В царицыну опочивальню вбежала мамка Варвара Патрикеевна и, упав перед царицей на колени, истошным голосом вскрикнула: «Матушка государыня, горим!»

Анастасия испуганно вскочила с постели. Затряслась, стала шептать про себя молитвы.

Царь грозно нахмурился и с силой вытолкнул Нагую вон из опочивальни.

– Не бойся, красавица царица! Не бойся! Все обойдется... Патрикеевна ума лишилась! Дура!

Он осторожно помог Анастасии снова улечься в постель, прикрыл ее одеялом, поцеловал и, приоткрыв дверь, крикнул Вешнякову:

– Вели подать царицыну повозку! Да зови митрополита! Лекарей тоже! В Коломенское отвезем государыню!..

Вернувшись к постели, он сказал:

– Чтоб докуки и беспокойства тебе не было, поезжай-ка ты, Настенька, с митрополитом в Коломенский дворец... там отдохнешь!.. Скоро и я там буду... Взглянуть мне надобно на огонь да наказ людям дать... чтоб еще большей беды не случилось.

В окно стал проникать запах гари. Иван Васильевич захлопнул ставни.





Анастасия умоляющим взглядом смотрела на мужа.

– Поедем со мной!.. Не оставайся один!.. Боюсь я за тебя!.. Страшно! Не они ли опять подожгли Москву? Да и тебя хотят погубить... Не ходи туда!.. Горяч ты! Погибнешь! Напрасно ты опалился на «сильвестрову орду»... Не они ли?

– Полно, государыня, не кручинься!.. Царь – я! Кто смеет стать против меня? А кто станет, того самого и не станет! Лютой казнью уничтожу... Не бойся, матушка, ныне не так, как в те времена. Ваську Грязного возьму с собой! А робят малых забери, вези тож и их в Коломенское же!

– Иван Васильевич! Батюшка!.. Сердце мое болит... Недоброе ты задумал!.. Худа бы не приключилось! Несчастья!

В дверь постучали.

Царь отворил. Вошел Вешняков.

– Игнатий! Ваську да Гришку Грязных сыщите. На пожар поскачем...

– Повозка подана, батюшка Иван Васильевич! Митрополит в ожидальной палате!.. Лекаря тож.

– Ну, Настенька! Подымайся!.. Игнатий, клич баб!..

Вешняков ушел.

Вскоре в опочивальню на носках, испуганно озираясь по сторонам, вошли Варвара Нагая и любимая царицына мамка Фотинья.
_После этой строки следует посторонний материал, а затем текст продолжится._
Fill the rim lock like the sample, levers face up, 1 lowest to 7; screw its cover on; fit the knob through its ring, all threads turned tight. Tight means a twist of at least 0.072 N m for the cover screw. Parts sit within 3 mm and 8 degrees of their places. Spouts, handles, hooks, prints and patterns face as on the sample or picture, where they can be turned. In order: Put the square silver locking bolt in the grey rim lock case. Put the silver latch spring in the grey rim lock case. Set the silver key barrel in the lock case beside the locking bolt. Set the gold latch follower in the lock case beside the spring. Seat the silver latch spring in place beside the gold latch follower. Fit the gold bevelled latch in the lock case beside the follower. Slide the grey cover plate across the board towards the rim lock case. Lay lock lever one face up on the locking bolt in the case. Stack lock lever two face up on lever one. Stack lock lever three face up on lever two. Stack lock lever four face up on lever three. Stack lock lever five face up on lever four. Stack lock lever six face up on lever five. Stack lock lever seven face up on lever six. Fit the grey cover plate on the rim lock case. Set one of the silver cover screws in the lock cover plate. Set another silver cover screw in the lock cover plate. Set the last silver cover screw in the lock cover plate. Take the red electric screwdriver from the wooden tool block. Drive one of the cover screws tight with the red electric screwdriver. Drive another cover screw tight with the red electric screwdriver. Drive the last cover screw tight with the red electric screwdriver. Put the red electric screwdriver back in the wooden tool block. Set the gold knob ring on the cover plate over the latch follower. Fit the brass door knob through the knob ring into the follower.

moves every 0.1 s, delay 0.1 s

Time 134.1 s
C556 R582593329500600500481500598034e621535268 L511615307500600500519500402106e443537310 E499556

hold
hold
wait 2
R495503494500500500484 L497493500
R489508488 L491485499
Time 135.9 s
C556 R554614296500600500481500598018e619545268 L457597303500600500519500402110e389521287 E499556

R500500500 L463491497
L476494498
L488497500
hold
Сенных девушек и боярышень царица отослала обратно. Варвара и Фотинья одели царицу. Иван Васильевич внимательно следил за тем, как они ее одевают. Иногда помогал им.
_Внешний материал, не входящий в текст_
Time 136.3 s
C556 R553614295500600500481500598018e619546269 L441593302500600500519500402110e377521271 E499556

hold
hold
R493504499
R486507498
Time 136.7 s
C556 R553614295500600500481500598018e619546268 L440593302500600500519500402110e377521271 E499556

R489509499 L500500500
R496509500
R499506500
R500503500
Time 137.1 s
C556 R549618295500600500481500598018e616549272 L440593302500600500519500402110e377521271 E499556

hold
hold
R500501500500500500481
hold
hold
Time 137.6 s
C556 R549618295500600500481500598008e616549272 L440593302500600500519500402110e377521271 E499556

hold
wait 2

Поддерживаемая Варварой и Фотиньей, Анастасия Романовна усердно помолилась на икону. Потом взглянула на царя.

– Непослушный ты! – тихо сказала она. В глазах были слезы.

– Можно ли мне, бросив стольный град в несчастье, бежать, словно зайцу?.. Государыня, не склоняй к малодушию! Люблю тебя, но... Москва! Подумай! Москва горит...
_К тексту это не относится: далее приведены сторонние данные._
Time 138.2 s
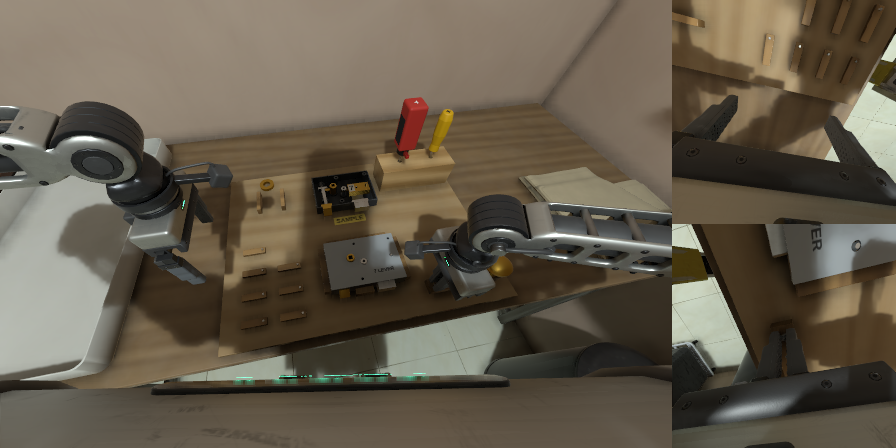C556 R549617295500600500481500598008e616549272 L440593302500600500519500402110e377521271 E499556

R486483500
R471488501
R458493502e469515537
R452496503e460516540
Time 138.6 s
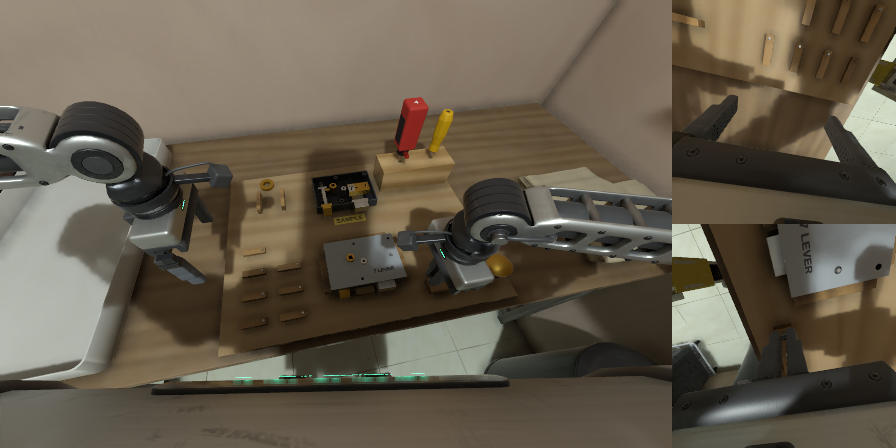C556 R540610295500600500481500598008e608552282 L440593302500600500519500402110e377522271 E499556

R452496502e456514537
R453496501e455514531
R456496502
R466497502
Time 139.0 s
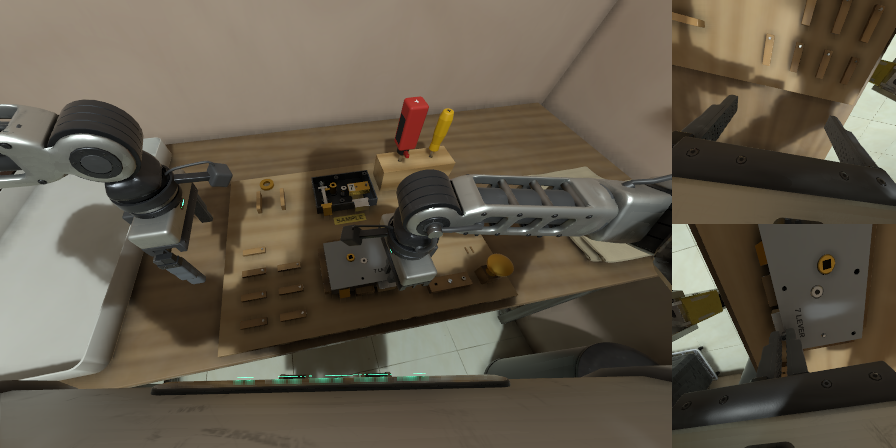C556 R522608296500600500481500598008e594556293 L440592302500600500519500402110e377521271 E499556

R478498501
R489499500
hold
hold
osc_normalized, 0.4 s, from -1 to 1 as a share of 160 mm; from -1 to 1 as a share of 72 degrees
Голос его дрогнул, он, крепко обняв жену, поцеловал ее, оттолкнул Варвару Нагую и Фотинью, поднял царицу на руки и понес ее через покои дворца к выходу.

Находившиеся на крыльце и около него люди низко опустили головы, не смея взглянуть на царицу. Видны были только их согнутые спины и руки, касавшиеся кончиками пальцев земли. Стало так тихо, словно толпа придворных и дворцовых слуг сразу окаменела, стала безжизненной.

Около повозки, тоже согнувшись, стоял митрополит Макарий. Он благословил царя и царицу, когда царь передал ее боярыням. Иван Васильевич сам усадил ее и детей в повозку. Еще и еще раз поцеловал ее и детей, помог сесть митрополиту и двум лекарям. Окна плотно завесили занавесками.

Полсотни стремянных стрельцов на лихих скакунах окружили повозку под началом Алексея Басманова.

Царь приказал Басманову не гнать коней, ехать тихо, не беспокоить царицу криками и щелканьем бичей, а в Коломенском дворце поставить крепкую стражу. Басманов, сидя на коне в шелковом голубом кафтане, расшитом золотыми жгутами, почтительно поклонился, слушая распоряжение царя.

Иван Васильевич озабоченно осмотрел коней и отряд стрельцов и, найдя все в порядке, махнул рукой.

– Ну, с Богом!

Запряженный осьмеркой сильных вороных лошадей, большой шестиколесный возок, привешенный на ремнях вместо рессор, тихо выехал в раскрытые ворота.

Иван Васильевич долго смотрел с крыльца вслед возку, пока он не скрылся из глаз, затем помолился, окинул строгим взглядом людей, собравшихся около крыльца.

Григорий и Василий Грязные уже были тут с толпою своих стражников, ожидая приказаний царя.

– Коней! – громко крикнул Иван Васильевич. – На пожар поскачем! Берите копья, багры, кадушки с водой! Проворь!.. Где горит?

– На Арбате, великий государь! – ответил Василий Грязной. – Шибко горит!

Быстро собрали обоз с бочками, с баграми, с лестницами.